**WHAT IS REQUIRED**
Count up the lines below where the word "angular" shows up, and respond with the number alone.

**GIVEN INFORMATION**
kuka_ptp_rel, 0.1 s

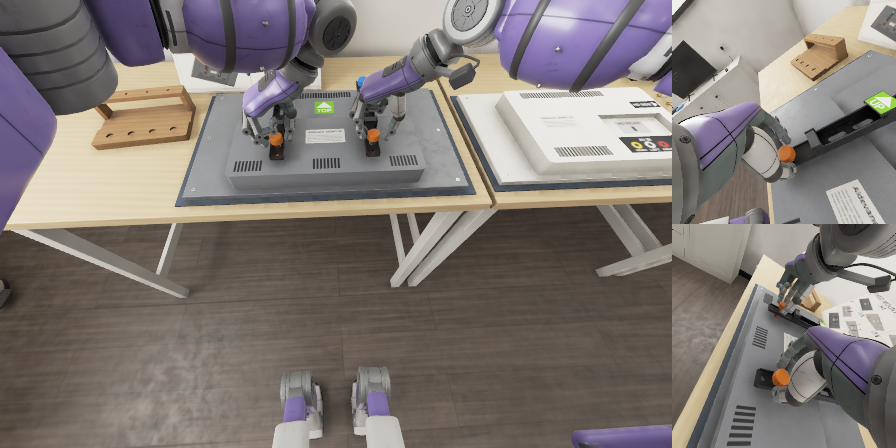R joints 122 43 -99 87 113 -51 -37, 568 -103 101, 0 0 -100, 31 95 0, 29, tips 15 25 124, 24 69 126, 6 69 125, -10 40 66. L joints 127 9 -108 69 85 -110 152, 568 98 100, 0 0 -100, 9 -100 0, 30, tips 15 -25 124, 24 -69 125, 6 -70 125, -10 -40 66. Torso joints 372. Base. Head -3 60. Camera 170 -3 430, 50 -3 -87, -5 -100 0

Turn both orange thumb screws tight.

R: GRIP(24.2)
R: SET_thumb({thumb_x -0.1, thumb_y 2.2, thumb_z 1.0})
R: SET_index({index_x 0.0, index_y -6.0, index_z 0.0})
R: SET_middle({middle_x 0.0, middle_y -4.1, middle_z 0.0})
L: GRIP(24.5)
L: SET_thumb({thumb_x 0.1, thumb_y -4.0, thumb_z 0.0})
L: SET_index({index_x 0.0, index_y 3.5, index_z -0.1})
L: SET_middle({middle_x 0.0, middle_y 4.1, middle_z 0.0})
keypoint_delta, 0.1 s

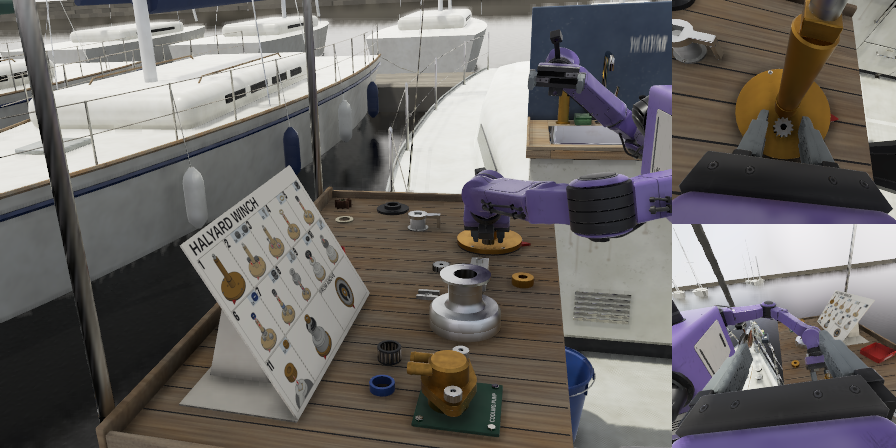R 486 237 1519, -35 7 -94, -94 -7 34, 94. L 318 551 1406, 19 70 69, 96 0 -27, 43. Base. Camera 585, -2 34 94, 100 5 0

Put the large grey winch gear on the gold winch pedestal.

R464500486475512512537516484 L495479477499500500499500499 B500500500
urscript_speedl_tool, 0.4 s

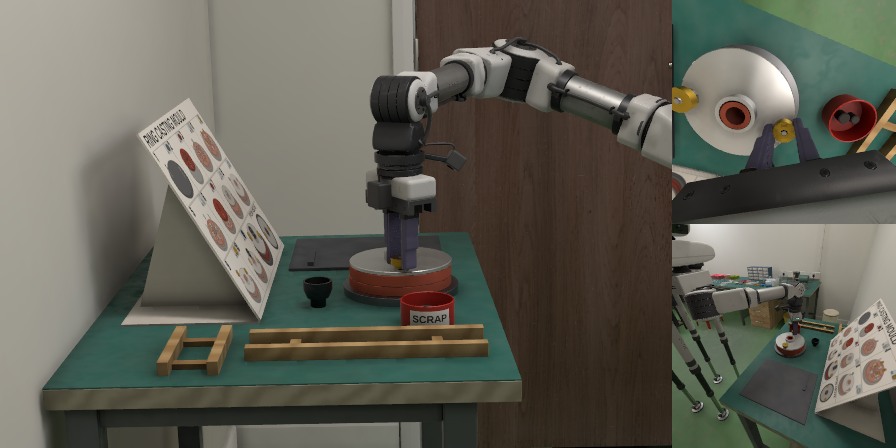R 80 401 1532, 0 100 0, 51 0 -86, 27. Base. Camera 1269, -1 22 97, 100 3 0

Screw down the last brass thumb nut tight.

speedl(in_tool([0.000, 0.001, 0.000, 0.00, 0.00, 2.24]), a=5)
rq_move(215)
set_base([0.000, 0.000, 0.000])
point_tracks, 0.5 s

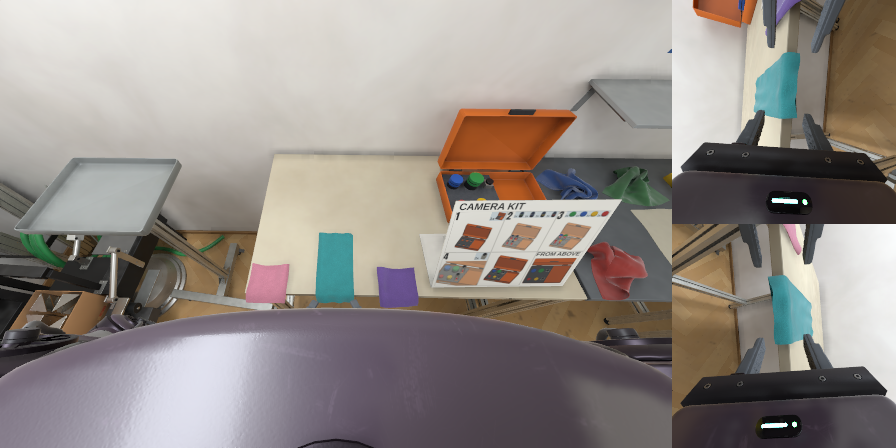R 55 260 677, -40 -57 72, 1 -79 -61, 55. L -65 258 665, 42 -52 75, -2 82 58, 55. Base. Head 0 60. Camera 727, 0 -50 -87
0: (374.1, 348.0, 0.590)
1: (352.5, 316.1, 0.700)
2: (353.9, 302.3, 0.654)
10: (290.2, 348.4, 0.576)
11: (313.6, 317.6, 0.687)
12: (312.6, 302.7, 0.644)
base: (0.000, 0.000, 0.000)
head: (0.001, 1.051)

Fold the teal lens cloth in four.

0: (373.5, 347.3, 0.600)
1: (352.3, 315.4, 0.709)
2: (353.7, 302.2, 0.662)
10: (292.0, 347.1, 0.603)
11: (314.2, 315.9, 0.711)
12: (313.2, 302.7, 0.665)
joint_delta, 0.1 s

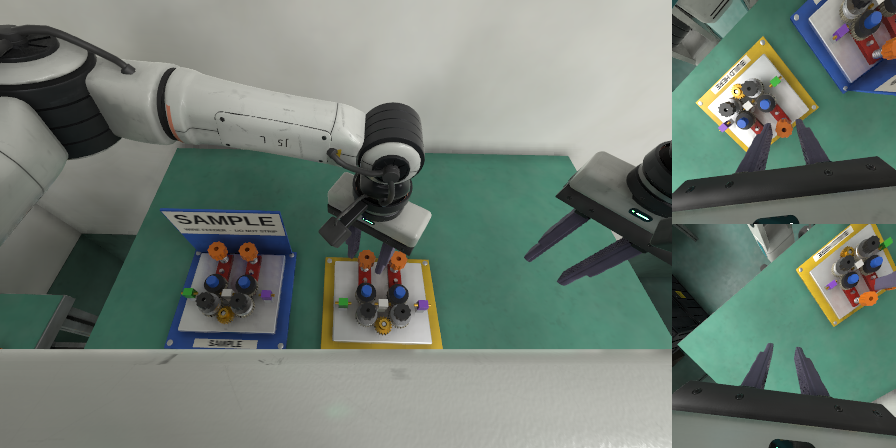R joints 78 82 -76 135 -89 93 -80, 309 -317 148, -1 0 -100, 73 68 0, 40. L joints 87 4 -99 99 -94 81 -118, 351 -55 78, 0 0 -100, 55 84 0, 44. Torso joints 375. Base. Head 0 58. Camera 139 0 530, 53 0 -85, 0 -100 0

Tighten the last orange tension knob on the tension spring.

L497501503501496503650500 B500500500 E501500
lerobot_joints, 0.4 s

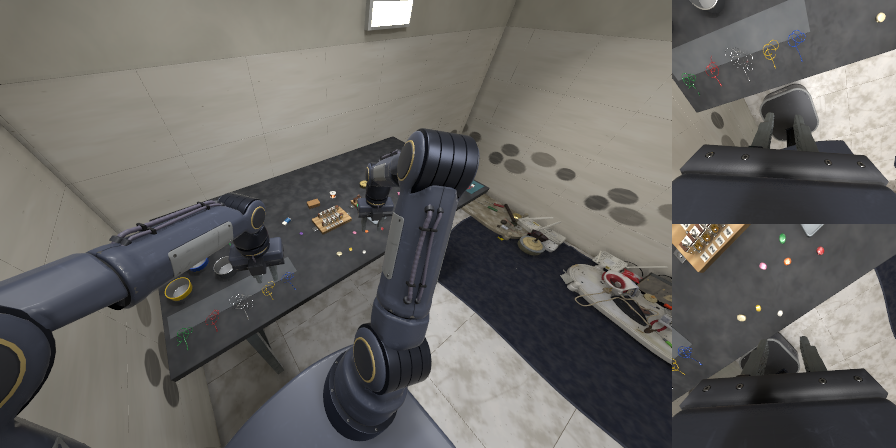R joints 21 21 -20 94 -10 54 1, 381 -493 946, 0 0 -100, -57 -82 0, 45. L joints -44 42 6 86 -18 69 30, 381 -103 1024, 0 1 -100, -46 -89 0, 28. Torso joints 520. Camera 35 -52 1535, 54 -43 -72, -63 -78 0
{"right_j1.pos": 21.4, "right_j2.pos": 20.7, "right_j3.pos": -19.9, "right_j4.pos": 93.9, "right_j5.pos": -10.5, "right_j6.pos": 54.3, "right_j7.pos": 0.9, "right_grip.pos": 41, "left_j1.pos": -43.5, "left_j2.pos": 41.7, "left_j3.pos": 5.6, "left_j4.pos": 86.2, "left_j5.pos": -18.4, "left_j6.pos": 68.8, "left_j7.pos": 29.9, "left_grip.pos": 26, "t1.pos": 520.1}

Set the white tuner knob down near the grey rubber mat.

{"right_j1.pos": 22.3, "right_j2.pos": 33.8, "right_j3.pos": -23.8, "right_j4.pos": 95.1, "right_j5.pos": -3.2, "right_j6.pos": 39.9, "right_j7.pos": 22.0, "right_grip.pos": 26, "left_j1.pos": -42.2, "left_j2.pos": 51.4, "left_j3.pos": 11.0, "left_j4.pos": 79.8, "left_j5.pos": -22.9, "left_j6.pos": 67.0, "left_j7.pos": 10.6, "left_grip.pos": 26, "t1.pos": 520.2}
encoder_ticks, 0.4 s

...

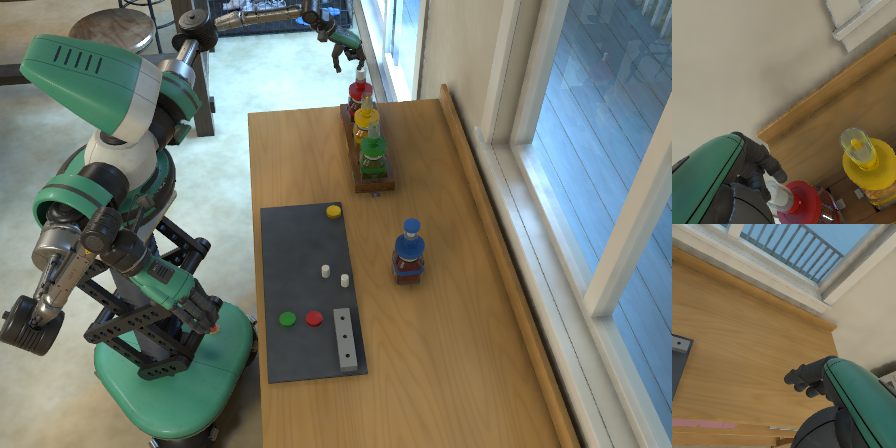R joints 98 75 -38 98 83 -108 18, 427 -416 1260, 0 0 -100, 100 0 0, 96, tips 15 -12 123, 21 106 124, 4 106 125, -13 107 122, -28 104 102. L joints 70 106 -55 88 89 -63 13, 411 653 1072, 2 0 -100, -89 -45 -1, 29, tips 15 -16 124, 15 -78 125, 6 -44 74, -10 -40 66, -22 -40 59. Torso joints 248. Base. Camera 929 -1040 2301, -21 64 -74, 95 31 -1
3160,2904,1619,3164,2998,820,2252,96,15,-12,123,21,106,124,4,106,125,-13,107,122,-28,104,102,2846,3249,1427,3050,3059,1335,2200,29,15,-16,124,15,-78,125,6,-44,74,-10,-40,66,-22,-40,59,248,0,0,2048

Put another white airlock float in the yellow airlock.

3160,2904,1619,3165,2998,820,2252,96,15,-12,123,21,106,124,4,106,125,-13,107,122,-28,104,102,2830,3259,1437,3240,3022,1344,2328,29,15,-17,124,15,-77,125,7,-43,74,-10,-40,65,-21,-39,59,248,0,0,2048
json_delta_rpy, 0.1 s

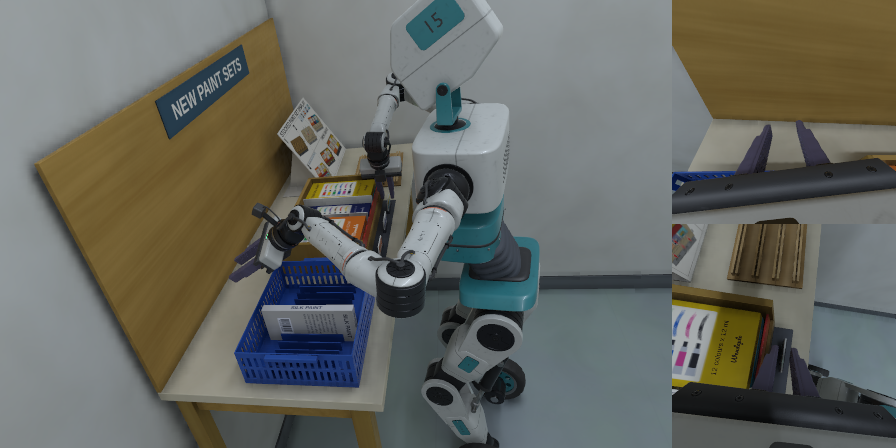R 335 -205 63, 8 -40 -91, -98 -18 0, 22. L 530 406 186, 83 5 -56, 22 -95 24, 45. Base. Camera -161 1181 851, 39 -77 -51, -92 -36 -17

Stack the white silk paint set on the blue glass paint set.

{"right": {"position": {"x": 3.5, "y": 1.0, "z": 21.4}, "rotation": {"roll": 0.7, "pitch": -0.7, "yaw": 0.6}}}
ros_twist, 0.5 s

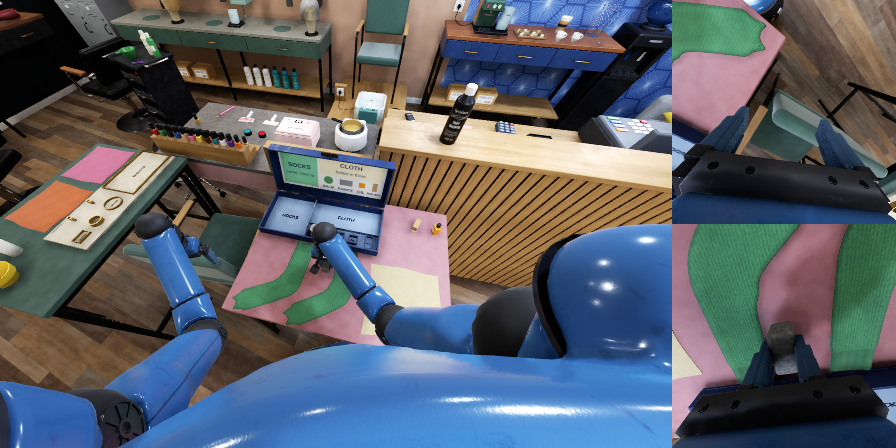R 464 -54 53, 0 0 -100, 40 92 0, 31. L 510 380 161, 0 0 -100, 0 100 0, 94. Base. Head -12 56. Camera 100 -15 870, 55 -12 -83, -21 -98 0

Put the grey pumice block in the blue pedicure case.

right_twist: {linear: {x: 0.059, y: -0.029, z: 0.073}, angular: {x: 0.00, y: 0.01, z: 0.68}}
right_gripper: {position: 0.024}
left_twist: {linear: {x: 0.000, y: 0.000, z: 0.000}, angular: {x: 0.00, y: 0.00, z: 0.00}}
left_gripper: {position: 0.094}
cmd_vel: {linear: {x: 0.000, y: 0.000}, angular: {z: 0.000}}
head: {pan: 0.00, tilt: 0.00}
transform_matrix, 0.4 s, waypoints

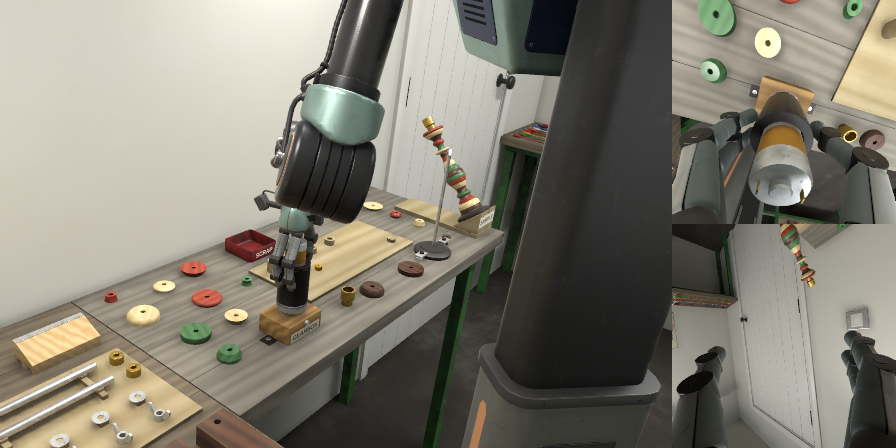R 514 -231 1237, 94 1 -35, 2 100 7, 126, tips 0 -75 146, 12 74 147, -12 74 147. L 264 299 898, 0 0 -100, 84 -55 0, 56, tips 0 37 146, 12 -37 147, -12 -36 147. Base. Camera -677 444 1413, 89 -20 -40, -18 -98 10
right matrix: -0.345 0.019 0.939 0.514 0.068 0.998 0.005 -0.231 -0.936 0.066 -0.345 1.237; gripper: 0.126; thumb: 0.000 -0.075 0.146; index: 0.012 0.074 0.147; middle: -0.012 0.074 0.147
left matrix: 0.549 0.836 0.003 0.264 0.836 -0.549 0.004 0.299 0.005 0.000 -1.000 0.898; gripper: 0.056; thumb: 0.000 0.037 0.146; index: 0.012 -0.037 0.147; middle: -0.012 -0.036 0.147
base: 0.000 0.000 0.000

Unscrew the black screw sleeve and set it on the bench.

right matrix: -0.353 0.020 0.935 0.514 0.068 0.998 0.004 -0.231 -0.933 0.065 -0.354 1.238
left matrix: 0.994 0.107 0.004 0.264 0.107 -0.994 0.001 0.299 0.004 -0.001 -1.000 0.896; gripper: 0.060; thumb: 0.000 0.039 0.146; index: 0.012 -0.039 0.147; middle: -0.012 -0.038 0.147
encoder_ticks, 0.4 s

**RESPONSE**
3